Makan malam berjalan dengan sempurna, tawa canda dari masing-masing insan mengisi penuh malam Altarok hari itu.

Sesuai permintaan dari Narendra mereka mengadakan acara “review malam” nya di halaman belakang. Karena tugas membersihkan setelah makan malam masih tetap berjalan, malam ini Malan dan Juan yang bertugas melakukannya.

Malan sibuk mencuci piring, sedangkan Juan yang bertugas untuk membersihkan sisa-sisa makanan yang ada di piring untuk dibuang.

Tepat saat jam dinding menunjukkan pukul 8 malam, Malan tiba-tiba menghentikan aktifitasnya sebelum benar-benar mengambil napas berat.

Malan menunduk hampir setengah dari badannya, seperti tidak sanggup bahkan hanya untuk sekedar berdiri tegap.

“Bang?” Juan memanggil Malan dari posisi dia berdiri.

Yang dipanggil tidak menjawab satu kata pun, tubuh kokohnya masih dengan posisi menunduknya. Terlihat seperti dunianya sedang runtuh.

“Gua...” Malan mencoba untuk berbicara di sela-sela kehancuran yang sedang ia rasakan.

Malan masih menggantungkan kalimatnya sampai akhirnya Juan menghampirinya, mencoba untuk menenangkannya.

“Gua gatau.
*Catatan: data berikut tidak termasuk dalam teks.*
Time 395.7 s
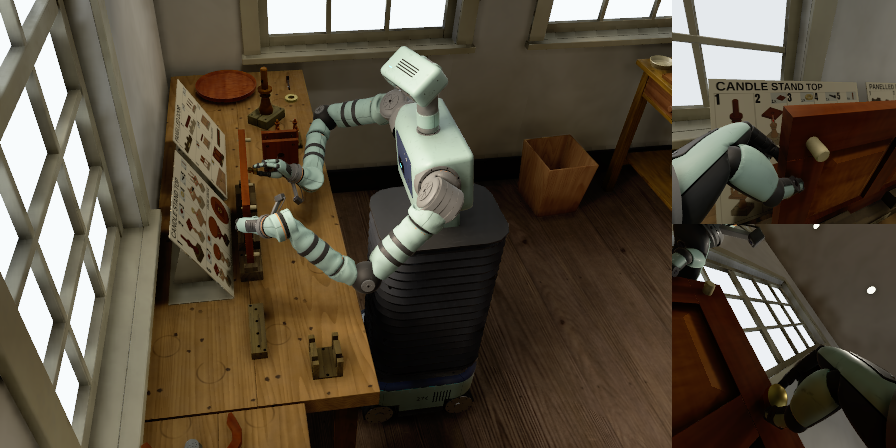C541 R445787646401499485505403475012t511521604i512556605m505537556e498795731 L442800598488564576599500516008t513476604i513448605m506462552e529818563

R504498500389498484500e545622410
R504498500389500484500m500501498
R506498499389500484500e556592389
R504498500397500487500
Gua ga bisa Wan...” lirih Malan.

Juan langsung mengerti apa yang dimaksud oleh Malan. Malan memang memberi tahu yang lain terlebih dahulu agar bisa menguatkan Haikal nantinya.

Juan merangkul sang kakak pertama, memberi tepukan pelan untuk memberi Malan sedikit kekuatan.

“Gua ga bisa liat Haikal tambah ancur...”

“Selama gua hidup anaknya emang selalu nolak ada kata nyerah di perjalanannya. Tapi kalo ini-”

Kedua netra milik Malan menatap Juan penuh genangan air mata. “gua ga yakin dia lebih milih bertahan daripada nyerah”

“Lo tau Wan, lo kenal Haikal” lanjut Malan.

Malan benar-benar tidak ingin melihat Haikal hancur. Meskipun selama hidupnya Haikal selalu dihancurkan oleh rintangan tetapi sebagai sahabat, Malan tahu ini akan menjadi tamparan terkeras untuk Haikal.

Di saat seorang anak mengetahui kapan hari terakhir orang tuanya, siapa yang tidak akan hancur saat mendengarnya?

Malan khawatir karena itu Haikal, Haikal yang selama ini selalu merasakan beban kesedihan dalam hidupnya. Kapan Haikal akan merasakan bahagianya? Bahkan Malan sendiri sudah tidak sanggup menjalaninya, bagaimana dengan Haikal yang memang harus menjalani hidup seperti itu?

Sore ini berita yang akan menghancurkan dunia milik salah satu pejuang Altarok terpampang jelas di televisi.

Seorang narapidana dengan inisial (EP) tervonis hukuman mati usai setelah lebih dari 6 kali menjalankan hukuman di balik jeruji sel. Di berita tertulis jelas bahwa terpidana menyangkut kasus narkoba yang mengakibatkan penyebarluasan hingga internasional dan kasusnya yang tidak terhenti meski berada di dalam sel.

“Gua ga bisa sumpah” ucap Malan lagi, seperti sudah memberi keputusan bulat.

“Haikal harus tau bang...” jawab Juan. Karena memang Malan yang ditugaskan oleh Ibu Haikal untuk memberitahuinya.

“Gua ga mau liat Haikal nangis lagi Wan!!!!” bentak Malan. Jangan tanya sudah berapa banyak air mata yang berhasil terjun membasahi pipinya. Banyak sekali adalah jawabannya.

Juan jelas mengetahui perasaan Malan saat ini. Situasi dimana kalian harus memberi tahu hal yang kemungkinannya besar bisa menghancurkan kebahagiaan sahabat kalian sendiri.

Juan memeluknya, meletakkan telapak tangannya di belakang puncak kepala Malan. Berharap bisa memberinya sedikit tenaga untuk tetap kuat di hadapan Haikal nanti.

Sakit. Pasti sakit rasanya.

“Apa gua gausah kasih tau Haikal aja ya Wan” ucap Malan tiba-tiba. “sumpah demi Tuhan gua ga sanggup kalo harus liat Haikal teriak nangis sampe gila lagi”

Juan mengangguk. Dirinya sangat mengerti, karena reaksi Haikal tidak akan jauh beda dari apa yang terjadi di depan lapas polisi beberapa waktu yang lalu.

atau mungkin malam ini akan lebih parah dan lebih sakit untuk dilihat.

“Kasih tau bang” “Lo tau Haikal orang kuat, pasti kewarasan dia ga mungkin ilang. Dia tau mana hal gila yang ga boleh di lakuin” jawab Juan penuh yakin dan percaya dengan Haikal.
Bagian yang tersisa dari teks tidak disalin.